Question

Two particles start from the point (2, -1), one moves 2 units along the line x + y = 1 and the other 5 units along the line x - 2y = 4. If the particles move towards increasing y, then their new positions are

• A. (2 -√2, √2 –1), (2√5 +2, √5 –1)
• A. (2√5 + 2, √5 – 1), (2 +√2, √2 +1)
• A. (2+√2, √2 + 1), (2√5 +2, √5 +1)
• A. None of these

Answer 1

(2 -√2, √2 –1), (2√5 +2, √5 –1)

Answer 2

The starting point is $P(2, -1)$.

For the first particle, the line is $x+y=1$. The slope is $m_1 = -1$. The angle with the positive x-axis is $135^\circ$. The new position $P_1$ is: $P_1 = (2 + 2\cos 135^\circ, -1 + 2\sin 135^\circ) = (2 + 2(-\frac{1}{\sqrt{2}}), -1 + 2(\frac{1}{\sqrt{2}})) = (2 - \sqrt{2}, -1 + \sqrt{2})$.

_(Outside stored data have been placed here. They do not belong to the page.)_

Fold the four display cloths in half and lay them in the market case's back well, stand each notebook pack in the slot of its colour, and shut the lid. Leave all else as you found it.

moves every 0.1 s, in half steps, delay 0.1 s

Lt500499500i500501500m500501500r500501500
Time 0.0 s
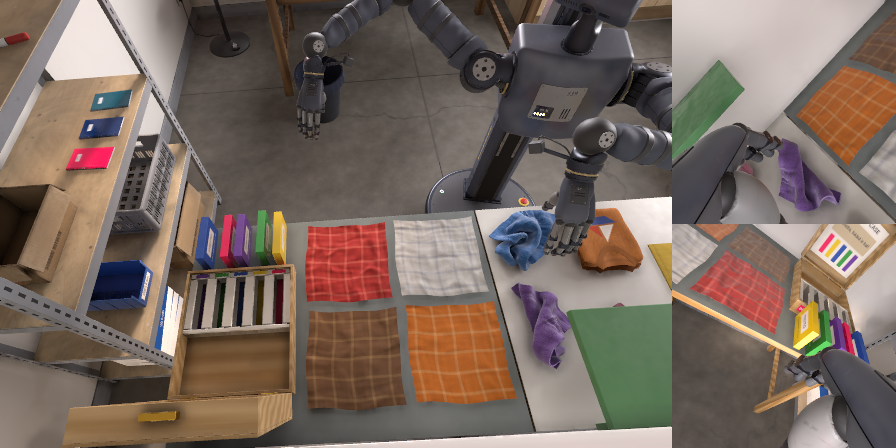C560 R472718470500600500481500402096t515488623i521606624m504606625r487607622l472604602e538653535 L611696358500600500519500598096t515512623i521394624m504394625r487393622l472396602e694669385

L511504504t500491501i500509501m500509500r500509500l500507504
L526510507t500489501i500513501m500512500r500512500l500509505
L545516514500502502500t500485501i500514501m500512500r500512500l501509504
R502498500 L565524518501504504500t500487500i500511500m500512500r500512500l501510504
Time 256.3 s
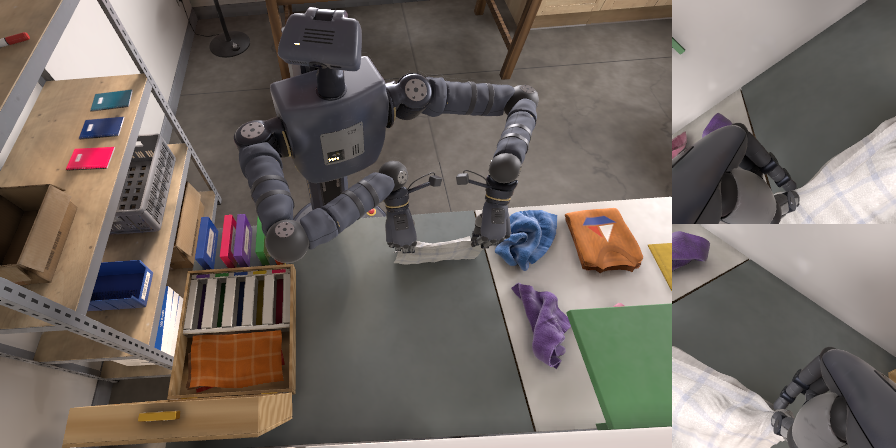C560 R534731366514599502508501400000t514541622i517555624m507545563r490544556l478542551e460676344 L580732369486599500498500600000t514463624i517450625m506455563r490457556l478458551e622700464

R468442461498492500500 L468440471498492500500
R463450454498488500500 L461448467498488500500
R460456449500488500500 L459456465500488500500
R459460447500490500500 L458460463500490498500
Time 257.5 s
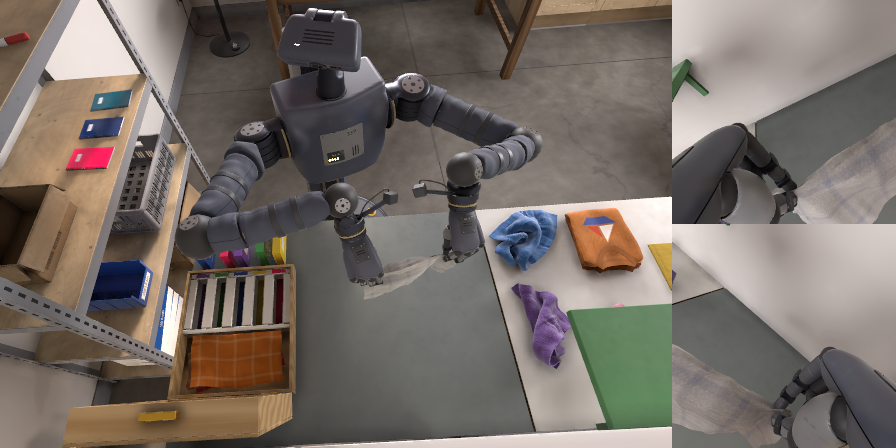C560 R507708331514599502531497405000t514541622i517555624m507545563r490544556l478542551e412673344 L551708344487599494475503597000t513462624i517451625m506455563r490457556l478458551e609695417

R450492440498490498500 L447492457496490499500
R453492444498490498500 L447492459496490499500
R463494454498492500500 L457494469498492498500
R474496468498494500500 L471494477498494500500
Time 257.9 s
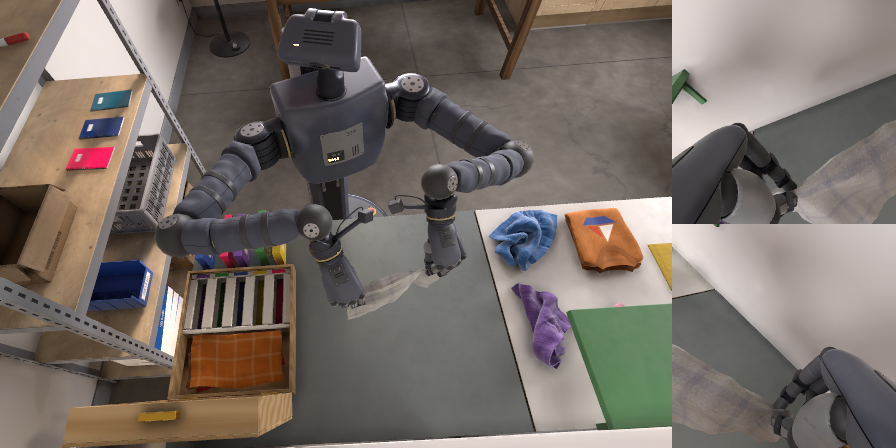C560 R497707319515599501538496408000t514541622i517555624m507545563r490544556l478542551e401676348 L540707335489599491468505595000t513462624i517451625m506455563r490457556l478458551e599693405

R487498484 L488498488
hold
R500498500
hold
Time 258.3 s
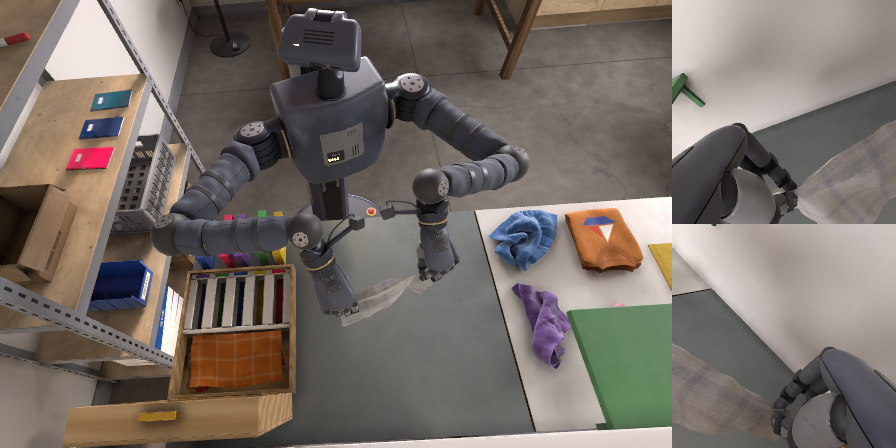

For the second particle, the line is $x-2y=4$. The slope is $m_2 = 1/2$. Let $\theta$ be the angle with the positive x-axis. Then $\tan\theta = 1/2$. From this, we can find $\cos\theta = \frac{2}{\sqrt{1^2+2^2}} = \frac{2}{\sqrt{5}}$ and $\sin\theta = \frac{1}{\sqrt{5}}$. The new position $P_2$ is: $P_2 = (2 + 5\cos\theta, -1 + 5\sin\theta) = (2 + 5(\frac{2}{\sqrt{5}}), -1 + 5(\frac{1}{\sqrt{5}})) = (2 + 2\sqrt{5}, -1 + \sqrt{5})$.

The new positions are $(2 - \sqrt{2}, -1 + \sqrt{2})$ and $(2 + 2\sqrt{5}, -1 + \sqrt{5})$.